CLEARLY I’ve uncovered the need for me to code up a better process for doing these targeted blasts as it would appear they are going to be doing more and more of them. I look forward to writing that code so I don’t have to go through something like this that should have been so very elementary! * Embarrassing!*
I invite you share your approach for such a situation, A) so I can learn more from it and B) to find out if I’m really that far off anyway…
:wq!
Tbh, that’s the approach I probably would have taken – that is, start with what looks right at first glance, then test and refine until I come up with code that actually does. There’s a lot of value in not doing it entirely ‘right’ the first time – it’s a learning experience. :)
@Barbara — that actually makes me feel tons better. You’re always one of the people I imagine seeing some of the crap I’ve written and shuddering in disgust :)
I look at you as one of the ‘smart ones’ that I need to try and keep up with.

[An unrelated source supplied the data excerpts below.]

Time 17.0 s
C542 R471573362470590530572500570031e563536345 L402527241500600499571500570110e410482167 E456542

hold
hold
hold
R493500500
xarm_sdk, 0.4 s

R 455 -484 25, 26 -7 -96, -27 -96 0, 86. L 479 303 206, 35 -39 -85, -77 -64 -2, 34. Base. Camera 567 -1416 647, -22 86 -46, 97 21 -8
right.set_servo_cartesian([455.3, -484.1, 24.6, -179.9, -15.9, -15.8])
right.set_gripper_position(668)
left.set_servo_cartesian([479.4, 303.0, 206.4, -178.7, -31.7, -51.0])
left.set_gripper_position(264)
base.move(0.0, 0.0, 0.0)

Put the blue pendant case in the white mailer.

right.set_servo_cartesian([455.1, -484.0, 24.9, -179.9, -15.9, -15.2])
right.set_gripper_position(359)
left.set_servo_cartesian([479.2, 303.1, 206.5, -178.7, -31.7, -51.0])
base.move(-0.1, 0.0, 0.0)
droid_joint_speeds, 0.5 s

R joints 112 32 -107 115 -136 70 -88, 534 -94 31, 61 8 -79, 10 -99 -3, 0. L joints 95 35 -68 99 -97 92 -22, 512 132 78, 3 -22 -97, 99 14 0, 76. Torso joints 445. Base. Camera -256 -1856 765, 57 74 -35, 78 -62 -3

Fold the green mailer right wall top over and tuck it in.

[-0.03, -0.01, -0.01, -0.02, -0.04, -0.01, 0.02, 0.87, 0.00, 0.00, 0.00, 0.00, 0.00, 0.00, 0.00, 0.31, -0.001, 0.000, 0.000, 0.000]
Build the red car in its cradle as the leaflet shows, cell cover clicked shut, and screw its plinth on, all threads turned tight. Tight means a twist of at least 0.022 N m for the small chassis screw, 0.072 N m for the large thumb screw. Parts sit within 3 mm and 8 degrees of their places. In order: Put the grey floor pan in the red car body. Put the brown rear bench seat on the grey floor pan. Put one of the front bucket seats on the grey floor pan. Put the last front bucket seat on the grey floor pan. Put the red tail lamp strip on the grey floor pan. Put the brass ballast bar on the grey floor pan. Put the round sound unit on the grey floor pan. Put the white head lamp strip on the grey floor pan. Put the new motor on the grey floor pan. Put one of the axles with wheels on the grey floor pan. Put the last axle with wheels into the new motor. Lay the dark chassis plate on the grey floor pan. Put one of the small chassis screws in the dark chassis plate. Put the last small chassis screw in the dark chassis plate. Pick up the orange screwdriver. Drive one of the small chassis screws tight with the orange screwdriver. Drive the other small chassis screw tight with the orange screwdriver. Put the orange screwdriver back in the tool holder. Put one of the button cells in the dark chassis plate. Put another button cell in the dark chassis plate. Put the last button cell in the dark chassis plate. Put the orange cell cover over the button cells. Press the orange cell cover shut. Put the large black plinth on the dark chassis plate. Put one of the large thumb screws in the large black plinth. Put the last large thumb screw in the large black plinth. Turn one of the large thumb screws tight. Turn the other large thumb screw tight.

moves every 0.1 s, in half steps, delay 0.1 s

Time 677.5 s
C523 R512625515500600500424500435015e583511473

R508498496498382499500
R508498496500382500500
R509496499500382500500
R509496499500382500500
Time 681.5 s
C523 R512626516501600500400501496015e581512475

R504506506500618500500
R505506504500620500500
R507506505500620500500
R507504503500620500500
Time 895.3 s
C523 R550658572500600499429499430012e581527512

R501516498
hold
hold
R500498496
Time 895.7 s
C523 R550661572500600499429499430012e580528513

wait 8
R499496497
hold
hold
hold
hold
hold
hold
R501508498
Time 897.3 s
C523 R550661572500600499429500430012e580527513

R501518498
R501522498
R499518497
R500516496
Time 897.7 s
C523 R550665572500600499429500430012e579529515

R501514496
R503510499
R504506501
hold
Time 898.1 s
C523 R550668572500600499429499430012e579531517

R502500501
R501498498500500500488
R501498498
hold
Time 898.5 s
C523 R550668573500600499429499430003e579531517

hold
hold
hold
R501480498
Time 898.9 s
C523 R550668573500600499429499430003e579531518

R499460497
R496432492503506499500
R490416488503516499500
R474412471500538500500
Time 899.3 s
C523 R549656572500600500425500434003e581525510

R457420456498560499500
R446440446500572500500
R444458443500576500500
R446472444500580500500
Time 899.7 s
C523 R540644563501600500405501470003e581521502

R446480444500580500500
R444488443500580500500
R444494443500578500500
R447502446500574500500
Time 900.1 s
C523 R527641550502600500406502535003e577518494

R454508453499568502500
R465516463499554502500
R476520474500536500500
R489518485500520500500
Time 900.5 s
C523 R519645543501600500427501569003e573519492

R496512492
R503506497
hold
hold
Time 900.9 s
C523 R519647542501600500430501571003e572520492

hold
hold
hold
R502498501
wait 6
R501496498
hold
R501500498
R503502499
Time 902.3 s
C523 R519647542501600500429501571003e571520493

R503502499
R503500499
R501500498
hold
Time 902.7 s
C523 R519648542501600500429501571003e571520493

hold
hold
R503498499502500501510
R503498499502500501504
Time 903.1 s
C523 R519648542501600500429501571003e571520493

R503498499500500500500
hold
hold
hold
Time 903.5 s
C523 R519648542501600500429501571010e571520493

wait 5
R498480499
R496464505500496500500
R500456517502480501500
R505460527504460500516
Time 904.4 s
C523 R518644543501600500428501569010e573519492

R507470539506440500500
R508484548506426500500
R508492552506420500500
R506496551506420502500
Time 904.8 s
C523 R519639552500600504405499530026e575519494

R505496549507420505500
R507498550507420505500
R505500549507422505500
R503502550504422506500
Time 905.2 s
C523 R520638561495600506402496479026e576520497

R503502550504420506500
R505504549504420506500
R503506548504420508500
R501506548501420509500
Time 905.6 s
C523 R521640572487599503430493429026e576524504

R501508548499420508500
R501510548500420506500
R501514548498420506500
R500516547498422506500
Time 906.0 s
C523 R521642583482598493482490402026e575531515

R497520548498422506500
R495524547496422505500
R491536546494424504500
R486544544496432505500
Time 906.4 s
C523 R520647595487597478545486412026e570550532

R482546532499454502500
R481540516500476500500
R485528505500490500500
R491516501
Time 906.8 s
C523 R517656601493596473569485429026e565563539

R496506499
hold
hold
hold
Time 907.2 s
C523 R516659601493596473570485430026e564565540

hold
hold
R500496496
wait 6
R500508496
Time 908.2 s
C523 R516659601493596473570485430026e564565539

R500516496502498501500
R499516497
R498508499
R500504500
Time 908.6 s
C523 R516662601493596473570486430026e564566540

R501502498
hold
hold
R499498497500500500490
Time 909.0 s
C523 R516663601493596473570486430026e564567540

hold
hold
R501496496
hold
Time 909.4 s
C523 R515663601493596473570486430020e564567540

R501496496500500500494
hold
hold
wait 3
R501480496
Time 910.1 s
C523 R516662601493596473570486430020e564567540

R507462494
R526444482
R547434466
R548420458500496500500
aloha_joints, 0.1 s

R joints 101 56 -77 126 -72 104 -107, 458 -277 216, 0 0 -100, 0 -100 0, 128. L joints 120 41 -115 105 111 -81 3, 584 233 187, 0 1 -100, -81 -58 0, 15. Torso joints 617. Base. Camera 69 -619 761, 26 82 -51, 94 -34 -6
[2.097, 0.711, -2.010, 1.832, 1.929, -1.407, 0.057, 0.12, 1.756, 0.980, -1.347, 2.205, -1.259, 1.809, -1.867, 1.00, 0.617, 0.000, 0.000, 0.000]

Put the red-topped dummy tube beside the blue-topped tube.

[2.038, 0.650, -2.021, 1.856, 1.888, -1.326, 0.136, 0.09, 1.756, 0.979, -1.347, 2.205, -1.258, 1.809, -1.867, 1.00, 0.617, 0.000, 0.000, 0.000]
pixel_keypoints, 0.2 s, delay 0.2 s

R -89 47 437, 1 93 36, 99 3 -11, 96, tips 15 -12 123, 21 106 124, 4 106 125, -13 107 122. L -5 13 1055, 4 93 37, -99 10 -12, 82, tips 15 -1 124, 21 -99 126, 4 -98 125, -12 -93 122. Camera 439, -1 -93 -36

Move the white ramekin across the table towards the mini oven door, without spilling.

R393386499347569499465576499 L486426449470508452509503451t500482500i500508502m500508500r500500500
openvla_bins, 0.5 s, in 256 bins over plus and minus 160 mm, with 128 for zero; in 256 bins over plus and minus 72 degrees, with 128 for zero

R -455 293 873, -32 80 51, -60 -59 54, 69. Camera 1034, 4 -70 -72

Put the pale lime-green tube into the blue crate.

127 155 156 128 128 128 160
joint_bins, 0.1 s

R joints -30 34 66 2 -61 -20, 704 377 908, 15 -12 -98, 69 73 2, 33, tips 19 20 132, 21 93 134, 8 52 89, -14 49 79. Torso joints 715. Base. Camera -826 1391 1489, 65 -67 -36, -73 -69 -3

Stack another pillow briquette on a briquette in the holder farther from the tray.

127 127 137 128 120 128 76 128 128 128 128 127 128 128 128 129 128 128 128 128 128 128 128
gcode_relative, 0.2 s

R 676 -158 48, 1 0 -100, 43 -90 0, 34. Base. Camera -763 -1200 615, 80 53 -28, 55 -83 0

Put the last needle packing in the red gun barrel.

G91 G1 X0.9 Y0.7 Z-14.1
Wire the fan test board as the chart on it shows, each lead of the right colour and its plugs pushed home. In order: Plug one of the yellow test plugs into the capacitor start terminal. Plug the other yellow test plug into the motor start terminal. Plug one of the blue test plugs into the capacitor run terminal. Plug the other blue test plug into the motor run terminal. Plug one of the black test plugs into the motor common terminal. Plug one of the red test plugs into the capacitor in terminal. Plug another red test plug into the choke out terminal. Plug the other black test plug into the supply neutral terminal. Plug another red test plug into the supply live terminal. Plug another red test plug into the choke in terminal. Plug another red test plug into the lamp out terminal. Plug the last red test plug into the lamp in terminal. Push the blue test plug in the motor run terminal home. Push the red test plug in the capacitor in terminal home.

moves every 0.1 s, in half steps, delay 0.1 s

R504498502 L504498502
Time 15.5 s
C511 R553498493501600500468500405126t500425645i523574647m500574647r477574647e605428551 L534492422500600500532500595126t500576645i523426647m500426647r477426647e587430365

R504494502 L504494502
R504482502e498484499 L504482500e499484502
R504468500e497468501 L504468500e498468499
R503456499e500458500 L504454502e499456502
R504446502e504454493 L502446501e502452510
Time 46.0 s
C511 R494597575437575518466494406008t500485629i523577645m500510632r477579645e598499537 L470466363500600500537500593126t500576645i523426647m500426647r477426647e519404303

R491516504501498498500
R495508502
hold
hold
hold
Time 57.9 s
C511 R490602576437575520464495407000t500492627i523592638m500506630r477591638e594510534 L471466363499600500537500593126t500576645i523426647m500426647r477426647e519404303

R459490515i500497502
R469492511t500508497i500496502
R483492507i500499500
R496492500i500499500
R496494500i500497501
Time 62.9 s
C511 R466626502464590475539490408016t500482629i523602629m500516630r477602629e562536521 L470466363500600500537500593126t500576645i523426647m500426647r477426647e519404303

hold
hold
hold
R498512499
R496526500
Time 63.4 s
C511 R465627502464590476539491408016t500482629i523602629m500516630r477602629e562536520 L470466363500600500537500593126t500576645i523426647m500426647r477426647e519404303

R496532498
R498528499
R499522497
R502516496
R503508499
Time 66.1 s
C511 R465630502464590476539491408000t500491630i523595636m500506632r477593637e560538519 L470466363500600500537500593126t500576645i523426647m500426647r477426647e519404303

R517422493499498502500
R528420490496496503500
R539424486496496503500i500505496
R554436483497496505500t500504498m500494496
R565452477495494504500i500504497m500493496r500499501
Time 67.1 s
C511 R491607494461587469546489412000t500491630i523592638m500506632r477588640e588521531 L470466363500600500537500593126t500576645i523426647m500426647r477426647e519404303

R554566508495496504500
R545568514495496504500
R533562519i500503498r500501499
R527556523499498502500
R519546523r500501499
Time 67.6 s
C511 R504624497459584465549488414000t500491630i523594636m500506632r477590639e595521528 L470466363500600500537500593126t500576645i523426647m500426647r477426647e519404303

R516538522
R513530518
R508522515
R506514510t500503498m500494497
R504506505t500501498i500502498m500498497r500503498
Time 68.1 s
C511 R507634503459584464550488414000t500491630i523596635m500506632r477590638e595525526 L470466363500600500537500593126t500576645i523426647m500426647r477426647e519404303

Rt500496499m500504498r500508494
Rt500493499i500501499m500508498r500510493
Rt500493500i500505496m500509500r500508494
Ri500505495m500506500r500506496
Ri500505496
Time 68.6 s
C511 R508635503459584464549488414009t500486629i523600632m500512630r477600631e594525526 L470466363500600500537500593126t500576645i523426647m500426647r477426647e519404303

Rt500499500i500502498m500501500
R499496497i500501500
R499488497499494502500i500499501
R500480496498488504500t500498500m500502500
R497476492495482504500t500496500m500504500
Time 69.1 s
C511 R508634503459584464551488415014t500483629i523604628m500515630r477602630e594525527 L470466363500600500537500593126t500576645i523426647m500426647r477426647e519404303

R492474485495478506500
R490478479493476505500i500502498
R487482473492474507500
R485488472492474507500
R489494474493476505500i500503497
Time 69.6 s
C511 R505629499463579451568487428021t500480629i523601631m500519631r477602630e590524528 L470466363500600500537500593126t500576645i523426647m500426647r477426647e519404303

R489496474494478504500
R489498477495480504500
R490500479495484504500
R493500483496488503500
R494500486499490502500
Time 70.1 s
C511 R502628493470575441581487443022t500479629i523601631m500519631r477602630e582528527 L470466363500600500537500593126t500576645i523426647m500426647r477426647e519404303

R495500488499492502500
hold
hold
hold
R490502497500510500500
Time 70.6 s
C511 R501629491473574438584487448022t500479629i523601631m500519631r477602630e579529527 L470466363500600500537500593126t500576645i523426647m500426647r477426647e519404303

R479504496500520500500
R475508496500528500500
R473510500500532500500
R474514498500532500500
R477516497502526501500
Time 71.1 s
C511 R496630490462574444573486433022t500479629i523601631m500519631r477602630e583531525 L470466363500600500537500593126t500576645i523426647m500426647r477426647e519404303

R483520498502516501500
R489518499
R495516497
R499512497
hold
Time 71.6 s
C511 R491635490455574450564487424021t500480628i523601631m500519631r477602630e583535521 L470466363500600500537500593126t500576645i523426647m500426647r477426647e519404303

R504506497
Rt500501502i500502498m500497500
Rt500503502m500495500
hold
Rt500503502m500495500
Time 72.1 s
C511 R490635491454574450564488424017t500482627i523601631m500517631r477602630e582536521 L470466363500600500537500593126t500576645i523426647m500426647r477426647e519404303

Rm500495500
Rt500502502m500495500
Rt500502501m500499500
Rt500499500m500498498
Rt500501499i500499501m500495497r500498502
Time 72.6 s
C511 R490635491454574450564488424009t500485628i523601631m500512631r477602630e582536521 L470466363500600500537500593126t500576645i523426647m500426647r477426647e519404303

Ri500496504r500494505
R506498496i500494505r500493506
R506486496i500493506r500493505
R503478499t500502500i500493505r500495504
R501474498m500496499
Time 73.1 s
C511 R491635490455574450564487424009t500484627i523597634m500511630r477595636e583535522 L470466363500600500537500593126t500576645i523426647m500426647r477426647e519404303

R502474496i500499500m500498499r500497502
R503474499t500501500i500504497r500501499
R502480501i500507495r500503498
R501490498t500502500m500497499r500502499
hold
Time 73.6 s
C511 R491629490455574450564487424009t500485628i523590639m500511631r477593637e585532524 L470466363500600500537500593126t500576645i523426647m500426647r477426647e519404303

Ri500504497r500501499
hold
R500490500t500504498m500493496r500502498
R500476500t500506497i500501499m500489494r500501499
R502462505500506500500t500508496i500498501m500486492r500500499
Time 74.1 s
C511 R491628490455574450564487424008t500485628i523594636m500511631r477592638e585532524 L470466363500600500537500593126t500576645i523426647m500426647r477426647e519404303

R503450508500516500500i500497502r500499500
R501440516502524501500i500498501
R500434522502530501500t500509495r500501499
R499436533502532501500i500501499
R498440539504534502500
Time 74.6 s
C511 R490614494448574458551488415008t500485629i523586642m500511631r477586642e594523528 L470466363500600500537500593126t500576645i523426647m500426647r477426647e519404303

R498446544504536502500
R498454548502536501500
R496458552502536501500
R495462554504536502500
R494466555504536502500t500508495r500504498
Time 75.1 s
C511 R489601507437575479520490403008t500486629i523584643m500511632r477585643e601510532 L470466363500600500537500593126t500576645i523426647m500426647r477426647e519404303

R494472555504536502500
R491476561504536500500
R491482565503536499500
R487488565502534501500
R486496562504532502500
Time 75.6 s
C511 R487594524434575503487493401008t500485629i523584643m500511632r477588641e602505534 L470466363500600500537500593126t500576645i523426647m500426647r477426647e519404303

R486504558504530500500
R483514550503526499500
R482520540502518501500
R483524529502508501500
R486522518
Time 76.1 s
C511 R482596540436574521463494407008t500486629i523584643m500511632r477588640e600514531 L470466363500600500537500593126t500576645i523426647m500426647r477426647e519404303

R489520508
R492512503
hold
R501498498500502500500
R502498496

Uh, nice for this newbie to learn a bit about Python in the real world, but don’t we have databases and SQL to apply this kind of filtering before we fetch and process all that unwanted data?
SELECT … MINUS SELECT …
@Chris — sorry I’m just getting around to this but yes, SQL would be a way I could have done it. However only a portion of these addresses were in a database, the other portion was an excel spreadsheet. I supposed I could have imported them into a database but rarely do I opt to write SQL for one-time items such as this becasue a) I hate writing SQL, b) it helps me keep all of my skills exercised and c) I then had a re-usable script that could be used and executed should I run into it again. It would also help to cleanse that data possibly prep it for a clean import. I’d rather not use SQL to hide dirty data and instead opt to get it clean. For me DATA is KING! :) If you have to write SQL to get around dirty data — I feel — you’re doing it wrong.